A letter from Spain awaited a reply. Disturbed sleep was the first toll it exacted from the lazy woman who had received it. The second was that her waking hours had begun to mirror her nights—as days bled into weeks and weeks shamefully into months, yet not a single line had been written in answer.
When would that blessed day arrive—free of all worldly demands, suffused with peace—when at last the letter could be written?
Such a day came at last, and the fortunate housewife settled herself with pen and paper.
How had it happened? She had risen early, gulped her breakfast, dispatched the children to school, sent her husband off to work, and hurried the cook to market. Now, seated at her desk, she drew a deep breath and plunged into the depths of letter writing.
But alas! She had reckoned without the milkman, the electrician, and the spice seller. Not one of them.
She had barely uncapped her pen when the first bell rang. The doorbell or the telephone? The doorbell, as it turned out. "Madam, would you care for the finest bed covers or the most adorable pillowcases, freshly arrived from...?" "No, thank you." The door closed, and back she went to her desk. She was halfway through the address when the bell's shrill cry summoned her to the door again.
The egg vendor stood there, basket in one hand, notebook and pencil in the other. There was no getting the usual quantity at the usual price—an unprecedented flood had disrupted everything. "Very well, very well." She accepted what was offered and hurried back to her letter.
The address was done, the opening words begun, when the bell's insistent jangle drew her to the door once more, as if by invisible threads. It was the laundryman, weighted down by a month's accumulation of washing, his shoulders bent beneath the burden. Goodbye to letter writing for at least a quarter hour. The endless rains and temperamental sunshine were the culprits. "Yes, yes!" She took his explanation at face value and sent him off with the soiled bundle.
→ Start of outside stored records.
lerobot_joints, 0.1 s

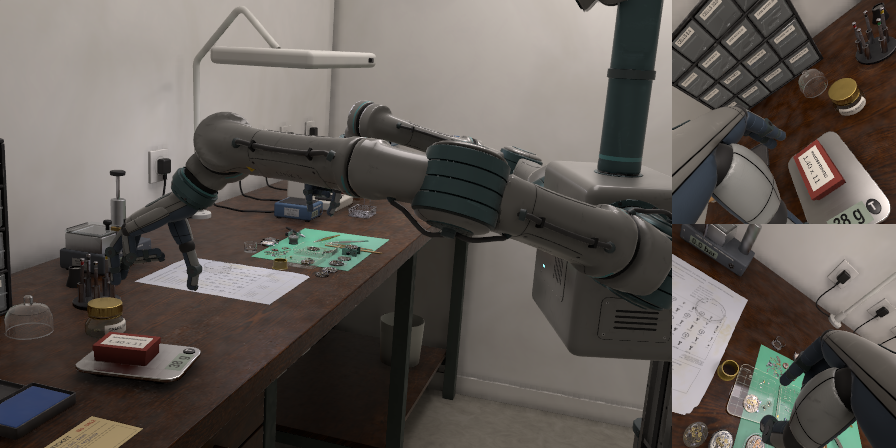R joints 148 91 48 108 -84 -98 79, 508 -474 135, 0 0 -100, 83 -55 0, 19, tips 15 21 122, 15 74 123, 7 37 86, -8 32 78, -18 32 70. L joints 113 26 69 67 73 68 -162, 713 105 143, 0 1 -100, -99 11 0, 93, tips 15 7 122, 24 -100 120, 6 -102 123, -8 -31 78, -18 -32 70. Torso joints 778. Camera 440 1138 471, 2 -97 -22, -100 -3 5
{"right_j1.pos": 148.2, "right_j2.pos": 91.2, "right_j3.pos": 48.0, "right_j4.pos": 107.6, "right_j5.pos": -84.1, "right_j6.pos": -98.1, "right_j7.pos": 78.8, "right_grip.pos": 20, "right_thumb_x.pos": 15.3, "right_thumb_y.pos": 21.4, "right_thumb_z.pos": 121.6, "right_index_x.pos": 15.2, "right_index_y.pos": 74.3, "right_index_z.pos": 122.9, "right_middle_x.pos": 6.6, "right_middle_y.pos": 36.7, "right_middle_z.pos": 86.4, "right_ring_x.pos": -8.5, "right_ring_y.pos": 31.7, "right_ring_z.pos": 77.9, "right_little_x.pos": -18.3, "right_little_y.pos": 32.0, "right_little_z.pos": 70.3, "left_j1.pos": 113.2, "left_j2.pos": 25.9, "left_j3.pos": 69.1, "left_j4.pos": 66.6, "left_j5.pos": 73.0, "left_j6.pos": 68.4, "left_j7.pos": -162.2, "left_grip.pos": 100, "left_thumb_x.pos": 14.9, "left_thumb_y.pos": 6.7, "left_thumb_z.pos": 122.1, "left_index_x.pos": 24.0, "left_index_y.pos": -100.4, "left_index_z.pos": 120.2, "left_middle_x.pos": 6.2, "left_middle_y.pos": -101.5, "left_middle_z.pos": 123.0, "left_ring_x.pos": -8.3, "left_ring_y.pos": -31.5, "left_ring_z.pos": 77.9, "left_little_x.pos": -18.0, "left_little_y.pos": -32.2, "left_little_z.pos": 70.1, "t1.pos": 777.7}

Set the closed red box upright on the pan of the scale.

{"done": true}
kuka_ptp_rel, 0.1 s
There, the opening paragraph had closed; now for the next. But the infernal bell rang once more. This time it was the milkman. She rushed to the kitchen for the pots, rushed back, and put the milk on the oven to boil. She succeeded in writing three lines before the milk took its final boiling.
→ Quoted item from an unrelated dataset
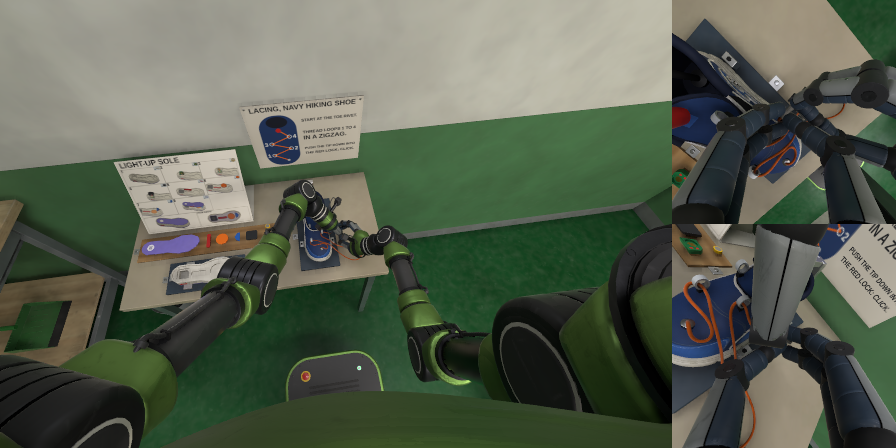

Back to the letter. Who was it that invented the doorbell? May the wrath of letter-writers not fall on him! It was the electrician who came to check the new wiring. "But thanks, it is really not bad and would last three years at least." With this assurance to her, he leaves, shaking his head doubtfully.
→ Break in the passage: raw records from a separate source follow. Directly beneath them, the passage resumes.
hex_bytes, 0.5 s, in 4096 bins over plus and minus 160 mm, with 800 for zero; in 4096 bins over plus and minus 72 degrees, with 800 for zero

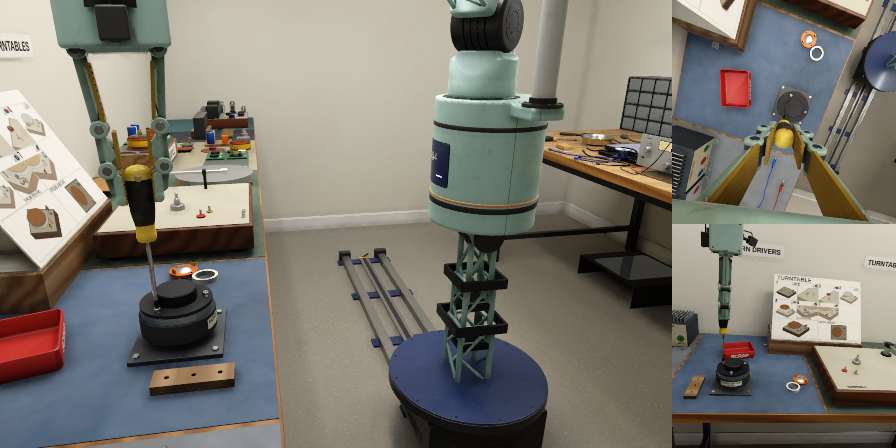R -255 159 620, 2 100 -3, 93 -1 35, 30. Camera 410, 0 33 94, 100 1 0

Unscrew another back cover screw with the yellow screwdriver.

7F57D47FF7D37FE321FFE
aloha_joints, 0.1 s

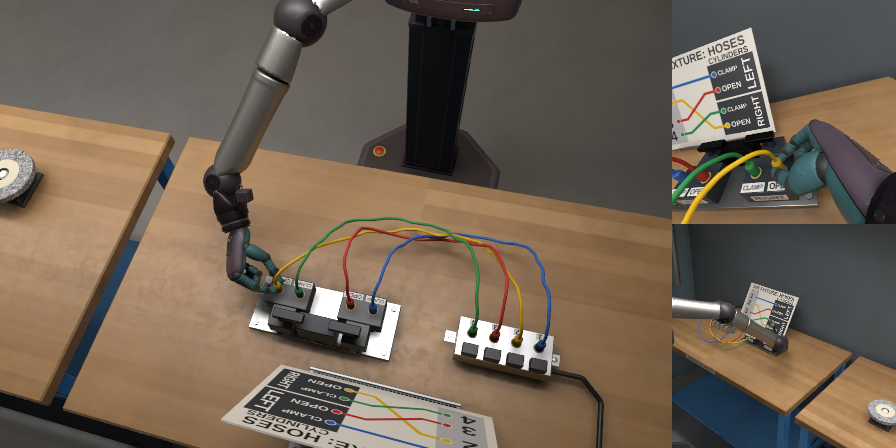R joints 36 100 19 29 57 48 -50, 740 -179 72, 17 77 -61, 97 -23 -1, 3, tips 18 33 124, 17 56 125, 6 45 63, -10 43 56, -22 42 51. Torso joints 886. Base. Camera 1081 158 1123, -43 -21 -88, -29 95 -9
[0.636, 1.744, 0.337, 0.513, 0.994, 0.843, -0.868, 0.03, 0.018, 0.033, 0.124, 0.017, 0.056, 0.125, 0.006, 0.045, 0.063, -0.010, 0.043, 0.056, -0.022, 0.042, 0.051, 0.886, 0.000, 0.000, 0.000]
On his heels came the hawker of powdered spices with excellent pickles in his bag. They were too tempting to be refused. So the bottled pickles went into the larder and solid money into the vendor's purse.
Next, the bell announced and admitted the part-timer to wash up the soiled plates of the breakfast table, broom the rooms, and grind the spices. The letter-writer heaved a sigh of relief and, with instructions to her to answer the future calls of the bell, came back to her letter.
What! The bell ringing again? Yes. Ah! The maid will answer it. But, oh no, it was the newspaper man who wanted immediate payment of the bill, if possible. Sure, why not? That done, she takes up the letter where she had left off.
This time it was the telephone bell. Who was at the other end? A friend inviting the harassed housewife and her spouse to dinner that evening. "Righto!" Invitation accepted with thanks.
The letter was nearing completion when the cook turned up and turned his nose at his mistress's attempt at letter-writing, as she was refusing to take accounts, which, to his experienced mind, already appeared piling up.
With him in the kitchen and orders to answer the bell, the mistress settled down to concluding her letter. The hands of the clock were pointing precariously to the hour when the children would be back from their morning school. There! The familiar sound of pattering shoes across the gravel, and the next instant, the dear little mites burst into the room like miniature hurricanes.
Well, well, the conclusion would have to wait till she had helped them change and be seen to their lunch. When done, they were commanded to their afternoon nap. A Herculean task indeed!
The eternal letter was duly signed, sealed, and awaiting postage. But alack and alas! That auspicious hour never came, as the letter performed a marvelous disappearing trick. To this day, the writer cannot say whether the earth swallowed it up or whether the sky devoured it, but the fact remains that the letter, like 'Belinda's lock of hair,' vanished into thin air!